The strength of her backhand began to shine, defensive and attacking, cross-court and down the line by turn. She fended off Kerber’s ammunition and quickly turned defence to offence to break again in the eighth game. She served out the set, 6-3, confidently picking off smashes along the way to show just why her game suits grass so well. Indeed Radwanska won the junior title here in 2005 and had twice been a quarter-finalist in her six Wimbledon appearances.

In the second set, Kerber tried to regroup against the fleet feet and nimble racket-work of her Polish opponent, but Radwanska became impregnable. She broke early in the second set, taking her chance at the first attempt, and held the advantage for the remainder of the set to close out the match in a tidy hour and 10 minutes, 6-4.

She and Kerber are good friends—the German has Polish grandparents—but a beaming Radwanska pointed out that, on court, they are just opponents. She added:
“This is what I dreamt of since I was a kid: It’s the best two weeks in my career.”

Radwanska has all the tools. Today, she served well, at 78 percent, volleyed well, 14 winners from 17 approaches, and made just six unforced errors—only one in the second set. But she will need to replicate that performance, and more, if her best two weeks are to get even better.

Over the net, on Saturday, she will face the truly formidable presence of Williams, who she has played twice before, losing both times—including the quarters here in 2008.

What’s more, Williams has been doing what she does best: working herself into her best form as the tournament goes on. Azarenka posed a major obstacle to Williams’ ambitions for a fifth Wimbledon title, but then many thought Petra Kvitova would be the same. But a quick look at their past record showed that history was largely on Williams’ side. In eight previous meetings, Azarenka had won only once, and it was not at Wimbledon in 2009. On that occasion, the woman from Belarus won just five games.

Azarenka is a more complete, more focused, more experienced player now than then, but even so, things looked bleak after half an hour of play. Williams had lost just one point on her first serve, made 20 winners and capitalised on her first break point in the eighth game. She moved well, she tracked down drop shots, she thumped her overheads and hit her backhand like a rocket. This was Serena in full pomp, and she took the set, 6-3.

Azarenka, though, dug deep in the second to recover from an opening double fault and hold her serve but could find little answer to the rain of winning serves that came down upon her. Williams took her opening game with three aces and then hammered a cross-court backhand past an advancing Azarenka to break in the third. The Williams serenity disappeared for a moment with a huge “C’mon” before the mask came down, she refocused and served for a 3-1 lead.
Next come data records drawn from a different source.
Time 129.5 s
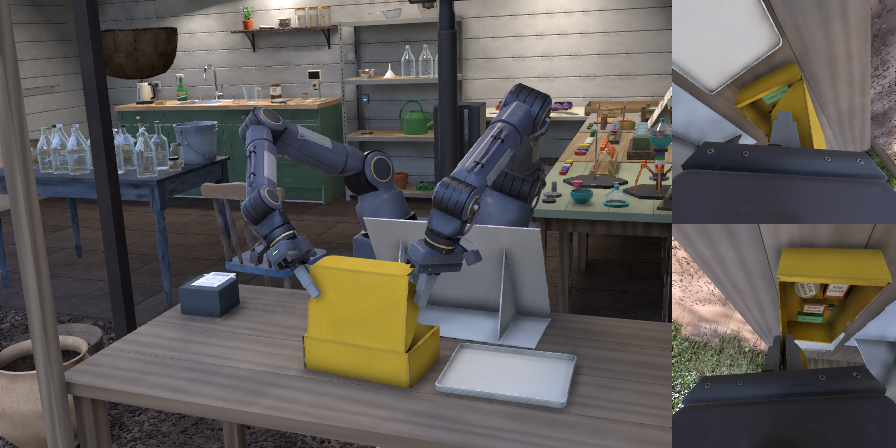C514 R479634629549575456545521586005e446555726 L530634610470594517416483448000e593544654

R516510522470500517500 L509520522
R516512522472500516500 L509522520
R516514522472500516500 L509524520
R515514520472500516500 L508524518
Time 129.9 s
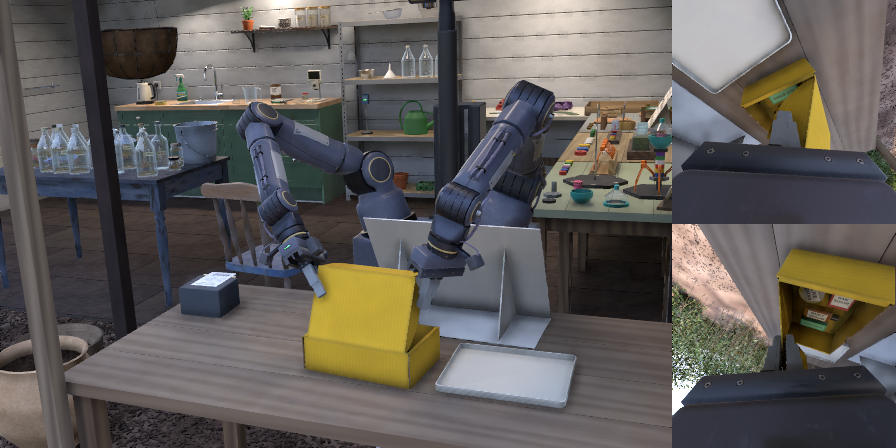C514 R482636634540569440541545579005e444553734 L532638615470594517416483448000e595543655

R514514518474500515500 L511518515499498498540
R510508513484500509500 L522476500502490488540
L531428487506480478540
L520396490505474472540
Only briefly did the Williams guard drop: She missed a few first serves in the fifth game and Azarenka pounced on the backhand wing to draw an error and the break back.
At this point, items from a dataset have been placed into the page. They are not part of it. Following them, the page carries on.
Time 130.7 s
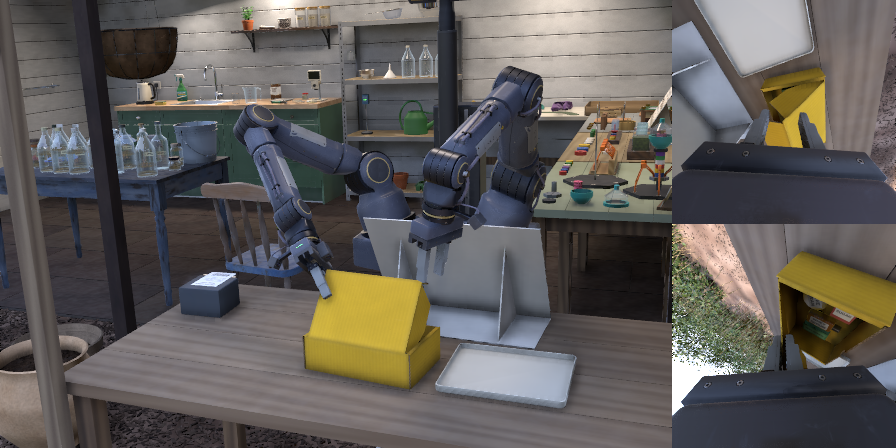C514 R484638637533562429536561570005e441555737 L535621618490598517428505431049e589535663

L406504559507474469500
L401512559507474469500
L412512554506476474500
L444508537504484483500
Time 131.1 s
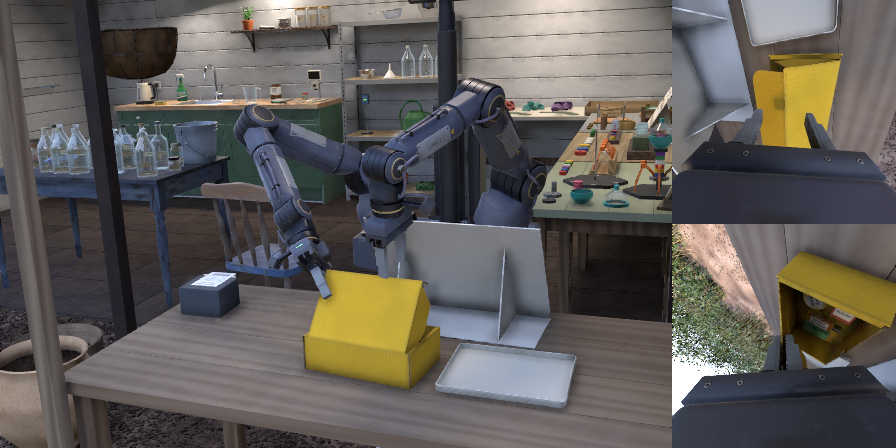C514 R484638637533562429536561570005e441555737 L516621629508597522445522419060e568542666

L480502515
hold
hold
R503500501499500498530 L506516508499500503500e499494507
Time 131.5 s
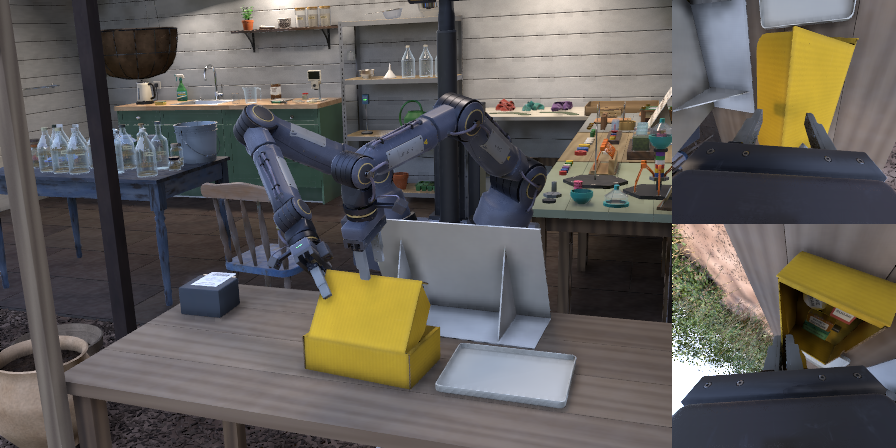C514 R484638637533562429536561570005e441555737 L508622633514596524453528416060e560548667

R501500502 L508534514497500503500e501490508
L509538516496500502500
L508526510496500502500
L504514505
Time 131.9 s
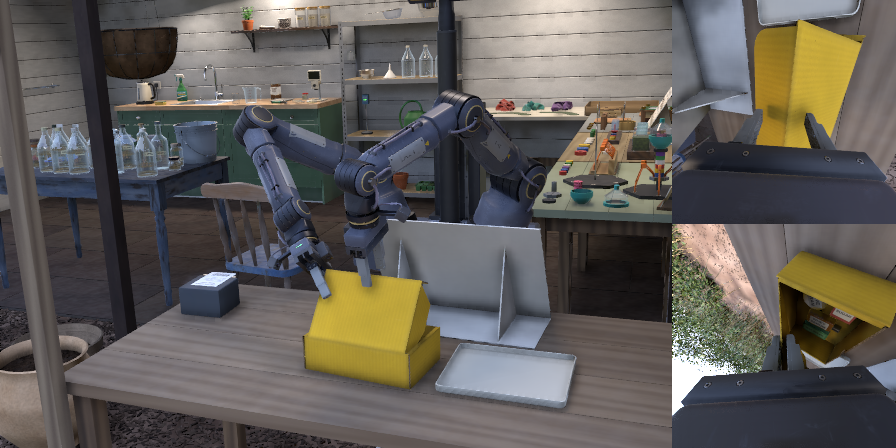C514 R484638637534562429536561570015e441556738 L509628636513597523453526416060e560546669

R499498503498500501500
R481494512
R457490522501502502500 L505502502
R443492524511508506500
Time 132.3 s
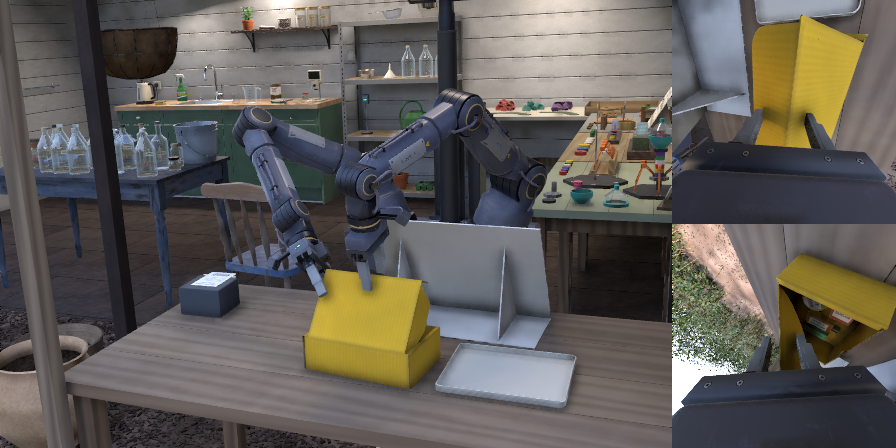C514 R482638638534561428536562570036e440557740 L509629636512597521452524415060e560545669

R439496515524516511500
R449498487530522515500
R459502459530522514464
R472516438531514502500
Williams threatened to break again in the next, but Azarenka’s serve held up all the way to a deciding tie-break. Indeed, it held strong through the tie-break, too, and it needed to. The pressure, from serve and forehand together proved just too great at 6-6, and Azarenka netted a backhand to give Williams match point, which she took, with immaculate timing, with a 24th ace.
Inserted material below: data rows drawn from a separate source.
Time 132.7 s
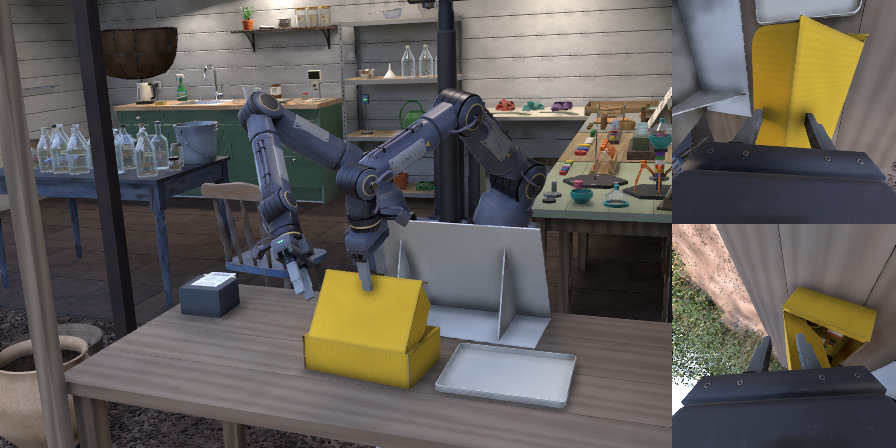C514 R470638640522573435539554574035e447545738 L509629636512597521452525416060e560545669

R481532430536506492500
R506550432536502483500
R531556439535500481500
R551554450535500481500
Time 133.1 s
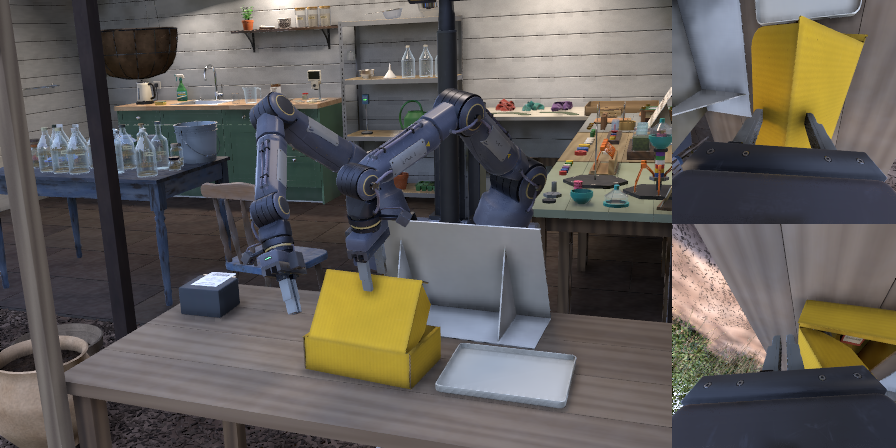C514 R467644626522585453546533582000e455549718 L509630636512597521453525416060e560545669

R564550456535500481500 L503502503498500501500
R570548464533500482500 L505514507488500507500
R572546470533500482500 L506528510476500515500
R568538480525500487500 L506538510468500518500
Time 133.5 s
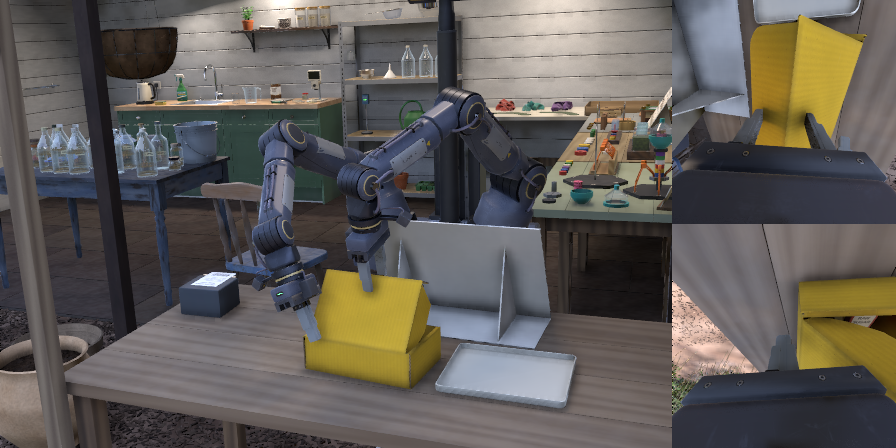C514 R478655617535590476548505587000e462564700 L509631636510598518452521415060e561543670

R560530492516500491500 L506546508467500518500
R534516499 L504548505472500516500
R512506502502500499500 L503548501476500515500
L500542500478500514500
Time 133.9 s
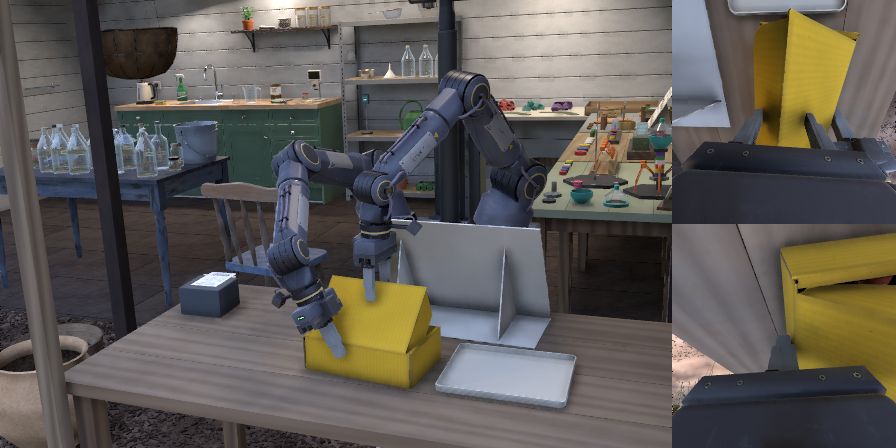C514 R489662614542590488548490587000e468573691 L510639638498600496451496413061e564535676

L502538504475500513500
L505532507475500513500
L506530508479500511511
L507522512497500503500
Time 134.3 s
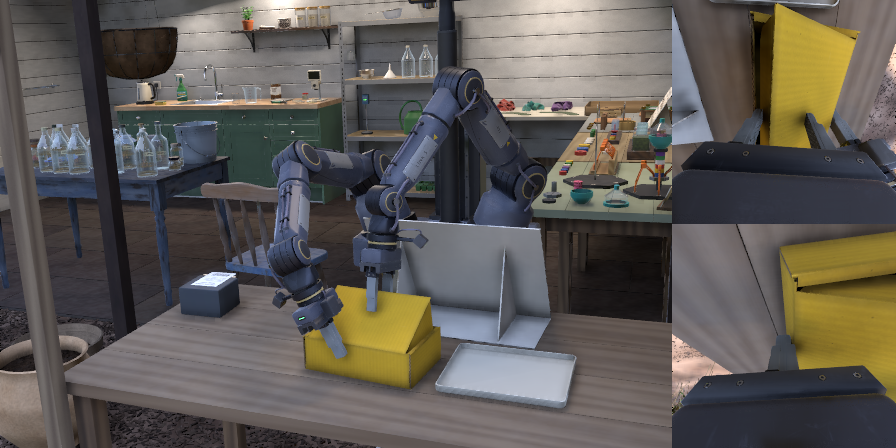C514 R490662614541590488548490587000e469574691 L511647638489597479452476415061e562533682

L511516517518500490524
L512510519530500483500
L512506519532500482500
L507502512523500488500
In one stroke, Williams broke her own Wimbledon record of aces, set earlier this week, reached her 18th Grand Slam final and became the first 30-year-old woman to do so here since Steffi Graf in 1999.

For Radwanksa, the door to the No1 ranking is still open. With Azarenka out, the Polish woman has simply to beat Williams on Saturday.

That seemed an improbable scenario when the tournament began fewer than two weeks ago. It still looks an improbable task—but it remains possible, and there’s no doubt that this slight, popular woman will be true to her word: “I will do everything in my power to be No1.”